Can you tell the values that you consider small, large and normal?
Thanks for your reply! Here is how I called Rhat and ESS functions:
I first used stan_est = extract(stan_fit) to get the parameter estimates in all iterations. Then used theta_est = stan_est$theta to get estimates of a specific parameter, theta.
Because I had 2 chains and each with 1000 iterations, so I formatted theta_est as: theta_est2 = matrix(theta_est, ncol=2). I guess this may let me have iterations from 1 chain in each column, but I can be wrong. Lastly, I called Rhat and ESS functions as: Rhat(theta_est2); ess_bulk(theta_est2); ess_tail(theta_est2).
Ah this explains it. The bad design choice in extract strikes again.

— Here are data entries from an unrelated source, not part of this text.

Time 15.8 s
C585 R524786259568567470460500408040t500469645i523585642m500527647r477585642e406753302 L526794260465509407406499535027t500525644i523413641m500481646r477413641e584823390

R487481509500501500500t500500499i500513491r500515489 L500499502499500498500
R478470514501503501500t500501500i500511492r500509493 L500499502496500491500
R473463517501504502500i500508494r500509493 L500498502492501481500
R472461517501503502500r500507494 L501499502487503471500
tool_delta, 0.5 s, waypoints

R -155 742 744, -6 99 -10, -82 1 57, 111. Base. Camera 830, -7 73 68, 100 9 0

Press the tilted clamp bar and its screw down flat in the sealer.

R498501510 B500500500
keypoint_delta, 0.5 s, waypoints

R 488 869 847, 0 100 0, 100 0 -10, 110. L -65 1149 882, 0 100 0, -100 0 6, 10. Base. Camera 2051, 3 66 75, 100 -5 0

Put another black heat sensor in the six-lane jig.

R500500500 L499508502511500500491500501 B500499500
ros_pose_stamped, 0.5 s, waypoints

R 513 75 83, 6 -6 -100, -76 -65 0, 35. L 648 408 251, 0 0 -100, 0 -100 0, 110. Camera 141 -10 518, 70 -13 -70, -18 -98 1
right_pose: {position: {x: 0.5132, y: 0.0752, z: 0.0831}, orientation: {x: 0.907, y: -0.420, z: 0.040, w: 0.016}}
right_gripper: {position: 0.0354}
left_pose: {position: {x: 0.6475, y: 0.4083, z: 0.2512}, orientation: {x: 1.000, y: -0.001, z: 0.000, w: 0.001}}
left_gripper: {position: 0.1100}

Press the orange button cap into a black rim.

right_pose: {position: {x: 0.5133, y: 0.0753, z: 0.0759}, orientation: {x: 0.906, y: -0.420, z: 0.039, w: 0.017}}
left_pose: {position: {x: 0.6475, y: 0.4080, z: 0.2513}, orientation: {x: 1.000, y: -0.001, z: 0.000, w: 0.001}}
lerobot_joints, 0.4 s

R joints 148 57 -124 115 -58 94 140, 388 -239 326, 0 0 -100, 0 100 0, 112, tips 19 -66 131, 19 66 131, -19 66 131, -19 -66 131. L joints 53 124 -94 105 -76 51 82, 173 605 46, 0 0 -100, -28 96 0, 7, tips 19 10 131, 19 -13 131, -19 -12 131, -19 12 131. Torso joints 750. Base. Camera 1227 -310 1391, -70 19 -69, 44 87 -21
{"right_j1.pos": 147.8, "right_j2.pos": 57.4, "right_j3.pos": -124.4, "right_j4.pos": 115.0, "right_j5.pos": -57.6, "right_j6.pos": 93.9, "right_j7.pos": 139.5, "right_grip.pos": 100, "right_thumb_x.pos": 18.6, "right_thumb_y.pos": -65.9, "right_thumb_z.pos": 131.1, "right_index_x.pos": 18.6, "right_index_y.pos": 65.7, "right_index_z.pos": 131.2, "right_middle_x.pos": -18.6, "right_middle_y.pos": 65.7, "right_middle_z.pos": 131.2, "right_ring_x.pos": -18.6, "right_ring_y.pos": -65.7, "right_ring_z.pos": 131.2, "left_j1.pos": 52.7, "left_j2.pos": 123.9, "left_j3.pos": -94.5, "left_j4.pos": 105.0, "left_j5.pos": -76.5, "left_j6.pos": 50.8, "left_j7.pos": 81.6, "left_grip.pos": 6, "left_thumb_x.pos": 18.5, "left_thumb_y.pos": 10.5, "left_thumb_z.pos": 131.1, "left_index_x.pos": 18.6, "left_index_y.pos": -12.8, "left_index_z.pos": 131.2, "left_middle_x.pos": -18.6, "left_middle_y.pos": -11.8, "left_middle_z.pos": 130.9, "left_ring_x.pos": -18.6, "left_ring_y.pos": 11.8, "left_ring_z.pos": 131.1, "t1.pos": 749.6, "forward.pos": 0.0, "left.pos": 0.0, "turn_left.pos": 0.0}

If look at the help of extract
extract(object, pars, permuted = TRUE, inc_warmup = FALSE,
include = TRUE)
you see that by default it permutes the iterations which discards the needed information about chains and autocorrelations for Rhat and ESS. Use
stan_est = extract(stan_fit, permuted=FALSE)
or
stan_est = as.matrix(stan_fit)
or even better, use posterior
package
We also recommend to run at least 4 chains.
Thank you very much!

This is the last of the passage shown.